Local structural disorder and superconductivity in KxFe2-ySe2

TL;DR

This study reveals that local structural disorder, especially the population of specific Fe sites, significantly influences superconductivity in KxFe2-ySe2, with post-annealing enhancing magnetic moments and superconducting properties.

Contribution

It demonstrates that the population of Fe1 sites and their structural disorder are key factors governing bulk superconductivity in KxFe2-ySe2, highlighting the importance of local structure control.

Findings

Quenching increases Fe-Se bond length and reduces static disorder.

Fe1 sites carry higher magnetic moments than Fe2 sites.

Nonzero Fe1 population is crucial for bulk superconductivity.

Abstract

We report significantly enhanced magnetic moment in K0.69(2)Fe1.45(1)Se2.00(1) single crystals with sharp Tc and bulk superconductivity obtained by postannealing and quenching process.
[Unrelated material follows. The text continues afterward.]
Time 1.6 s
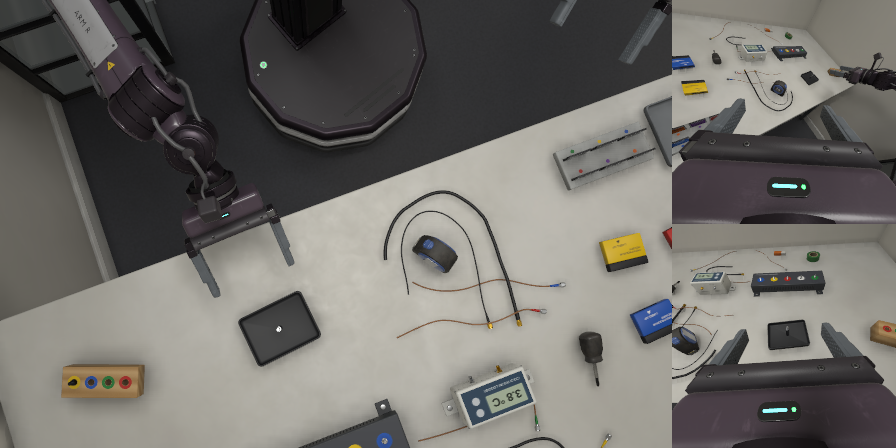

There are two Fe sites in the K0.69(2)Fe1.45(1)Se2.00(1) unit cell: Fe1, which has higher symmetry with longer average Fe-Se bond length, and Fe2, which has lower symmetry with shorter average Fe-Se bond length. Temperature-dependent x-ray absorption fine-structure (XAFS) analysis results on quenched and as-grown K0.69(2)Fe1.45(1)Se2.00(1) crystals show that quenched K0.69(2)Fe1.45(1)Se2.00(1) have increased average Fe-Se bond length and decreased static disorder. Our results indicate that nonzero population of Fe1 sites is the key structural parameter that governs the bulk superconductivity. We also show clear evidence that Fe1 sites carry higher magnetic moment than Fe2 sites.